24 de septiembre. En el Diario de Barbellion, que leo por primera vez, hay grandes gritos de angustia que uno le reconoce haber lanzado. Él grita lo que no se osaba decir en esa época: “Tengo hambre de sexo.” Hay también odio al instinto sexual, a esta bestia feroz que vive en nosotros y nos devora desde dentro. En cierto momento dice una frase que yo había puesto en la boca de Joseph, pero, mala suerte, no cambiaré nada de lo que he escrito.

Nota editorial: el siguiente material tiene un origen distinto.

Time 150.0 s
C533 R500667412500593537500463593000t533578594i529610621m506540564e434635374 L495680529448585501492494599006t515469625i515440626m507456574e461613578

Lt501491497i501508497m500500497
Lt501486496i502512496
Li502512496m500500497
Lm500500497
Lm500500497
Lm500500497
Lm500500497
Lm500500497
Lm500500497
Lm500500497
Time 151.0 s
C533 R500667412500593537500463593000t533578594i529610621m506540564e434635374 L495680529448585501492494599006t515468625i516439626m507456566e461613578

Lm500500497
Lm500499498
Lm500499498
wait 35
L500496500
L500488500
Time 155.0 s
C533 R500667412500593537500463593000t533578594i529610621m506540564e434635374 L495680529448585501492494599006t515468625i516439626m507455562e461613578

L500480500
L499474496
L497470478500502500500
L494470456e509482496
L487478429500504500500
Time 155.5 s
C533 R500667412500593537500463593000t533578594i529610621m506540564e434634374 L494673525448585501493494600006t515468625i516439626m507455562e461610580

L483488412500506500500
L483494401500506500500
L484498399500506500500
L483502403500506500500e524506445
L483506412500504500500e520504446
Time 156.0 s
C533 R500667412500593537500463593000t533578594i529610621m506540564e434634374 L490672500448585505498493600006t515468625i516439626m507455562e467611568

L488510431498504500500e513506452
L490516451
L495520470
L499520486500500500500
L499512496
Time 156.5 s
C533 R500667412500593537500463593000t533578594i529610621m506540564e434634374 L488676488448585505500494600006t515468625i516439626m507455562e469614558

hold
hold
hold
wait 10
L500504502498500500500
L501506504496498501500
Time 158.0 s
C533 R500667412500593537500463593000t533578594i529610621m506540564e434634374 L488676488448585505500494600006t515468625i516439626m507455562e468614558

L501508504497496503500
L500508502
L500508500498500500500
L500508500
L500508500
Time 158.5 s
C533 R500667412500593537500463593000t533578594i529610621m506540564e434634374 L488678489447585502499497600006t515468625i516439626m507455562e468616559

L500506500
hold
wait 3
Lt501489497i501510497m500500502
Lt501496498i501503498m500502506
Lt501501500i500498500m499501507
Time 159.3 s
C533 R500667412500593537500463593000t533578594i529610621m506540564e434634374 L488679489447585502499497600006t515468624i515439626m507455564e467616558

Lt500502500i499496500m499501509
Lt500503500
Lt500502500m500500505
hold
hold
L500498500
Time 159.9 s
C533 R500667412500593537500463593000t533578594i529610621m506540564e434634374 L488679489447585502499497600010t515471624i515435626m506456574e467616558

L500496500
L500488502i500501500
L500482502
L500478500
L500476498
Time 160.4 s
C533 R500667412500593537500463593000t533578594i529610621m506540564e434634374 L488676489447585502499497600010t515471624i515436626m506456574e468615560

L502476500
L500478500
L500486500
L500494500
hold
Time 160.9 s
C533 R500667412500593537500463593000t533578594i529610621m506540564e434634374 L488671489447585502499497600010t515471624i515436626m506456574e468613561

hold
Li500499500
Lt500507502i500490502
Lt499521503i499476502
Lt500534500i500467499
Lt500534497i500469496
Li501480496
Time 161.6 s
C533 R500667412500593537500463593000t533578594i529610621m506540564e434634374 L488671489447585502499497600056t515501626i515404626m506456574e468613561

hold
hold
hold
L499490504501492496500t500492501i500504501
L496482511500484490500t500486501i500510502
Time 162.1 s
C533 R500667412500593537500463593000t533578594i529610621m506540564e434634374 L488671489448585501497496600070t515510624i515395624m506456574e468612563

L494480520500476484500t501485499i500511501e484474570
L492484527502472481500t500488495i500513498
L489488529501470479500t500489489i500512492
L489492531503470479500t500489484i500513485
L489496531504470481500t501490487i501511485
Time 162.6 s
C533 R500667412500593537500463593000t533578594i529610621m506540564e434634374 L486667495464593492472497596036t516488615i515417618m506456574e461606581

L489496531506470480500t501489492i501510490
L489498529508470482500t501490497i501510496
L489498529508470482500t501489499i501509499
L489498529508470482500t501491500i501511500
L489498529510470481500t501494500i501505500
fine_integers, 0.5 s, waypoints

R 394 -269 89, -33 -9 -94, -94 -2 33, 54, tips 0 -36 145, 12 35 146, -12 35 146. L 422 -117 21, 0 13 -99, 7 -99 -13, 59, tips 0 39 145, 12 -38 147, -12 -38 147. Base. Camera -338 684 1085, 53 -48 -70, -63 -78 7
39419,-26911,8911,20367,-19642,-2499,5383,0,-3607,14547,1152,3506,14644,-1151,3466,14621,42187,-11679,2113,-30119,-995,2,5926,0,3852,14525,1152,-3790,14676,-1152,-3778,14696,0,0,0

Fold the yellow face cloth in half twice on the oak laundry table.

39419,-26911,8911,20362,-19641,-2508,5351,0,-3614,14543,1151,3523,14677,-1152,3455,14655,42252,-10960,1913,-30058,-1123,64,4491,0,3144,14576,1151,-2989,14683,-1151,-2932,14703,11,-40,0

+ Escribo estas cosas porque expresan una parte de la verdad que llevo en mí, y que es mi verdad, pero me pesan y las detesto. Todo eso pasará de una forma u otra a la novela que estoy escribiendo. Reflexiono de nuevo sobre el problema de las frases, entre las cuales hay que escoger, que conviene descartar, pero cuya presencia debe hacer sentir ese libro subyacente, no escrito. El defecto de muchos escritores trasatlánticos es querer escribirlas. La mayoría no elije.

 

26 de septiembre. Hace poco escribía un diálogo muy difícil entre Joseph y David cuando de pronto tuve ganas de lustrar los muebles. Cogí un trapo que guardo para ese efecto y froté mi secreter y mi cómoda hasta que brillaron como escamas, después regresé a mi trabajo sin mucho daño. Releí algunas páginas de la versión primitiva (en primera persona); las frases me parecieron más ágiles, más certeras, pero siempre es así cuando escribo en primera persona. Desafortunadamente, Joseph no hubiera sido capaz de escribir un libro, en primera persona o en cualquier otra, y la verosimilitud de este personaje hubiera sufrido.

 

28 de septiembre. Leí con admiración el Libro de Esther en hebreo. Más de diez años de esfuerzos recompensados. Puedo por fin prescindir de las traducciones.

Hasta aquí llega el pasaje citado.